Final answer:
The probability that the whole shipment of 7000 aspirin tablets will be accepted is 1.
Step-by-step explanation:
The acceptance sampling plan for the pharmaceutical company states that if one or none of the 44 tablets tested in a shipment of 7000 aspirin tablets does not meet the required specifications, the whole batch will be accepted. In this case, the shipment has a 2% rate of defects.

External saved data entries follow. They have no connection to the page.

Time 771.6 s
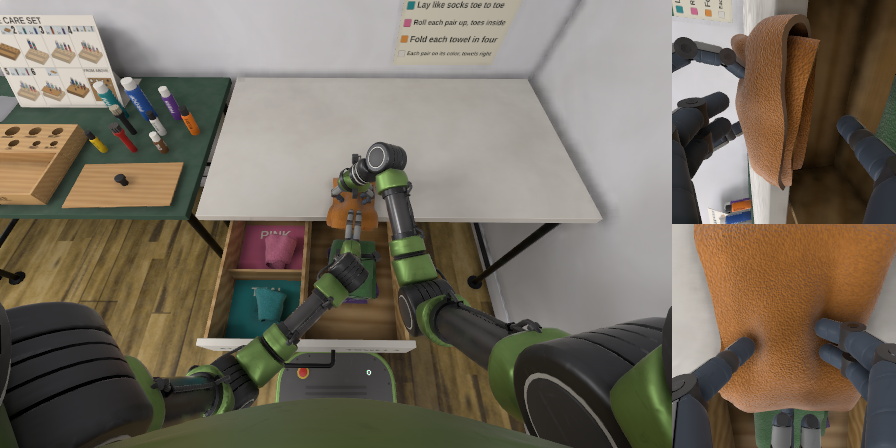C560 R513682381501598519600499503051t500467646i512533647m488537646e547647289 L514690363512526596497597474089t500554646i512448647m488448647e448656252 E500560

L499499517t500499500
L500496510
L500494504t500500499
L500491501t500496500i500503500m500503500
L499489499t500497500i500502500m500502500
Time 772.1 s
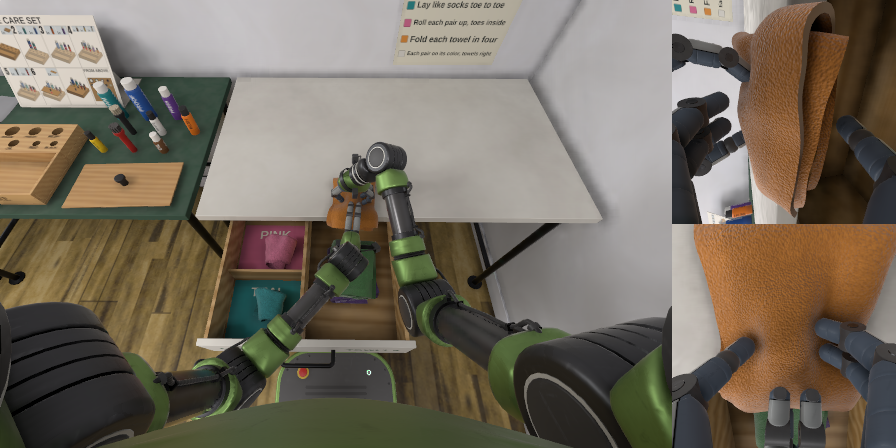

We want to find the probability that the whole shipment will be accepted.
To find the probability, we need to calculate the probability that none or only one tablet out of the sample of 44 is defective. We can use the binomial probability formula for this: P(X = k) = C(n, k) * p^k * (1-p)^(n-k), where n is the sample size, k is the number of successes, C(n, k) is the combination of n items taken k at a time, and p is the probability of success.
In this case, n = 44, k can be 0 or 1, p = 0.02 (2% defect rate).
Plugging in the values:
P(X=0) = C(44, 0) * (0.02)^0 * (1-0.02)^(44-0) = 0.887
P(X=1) = C(44, 1) * (0.02)^1 * (1-0.02)^(44-1) = 0.113
The probability that none or only one tablet in the shipment of 7000 aspirin tablets is defective and the whole batch is accepted is the sum of these probabilities: P(X <= 1) = P(X=0) + P(X=1) = 0.887 + 0.113 = 1
Therefore, the probability that this whole shipment will be accepted is 1.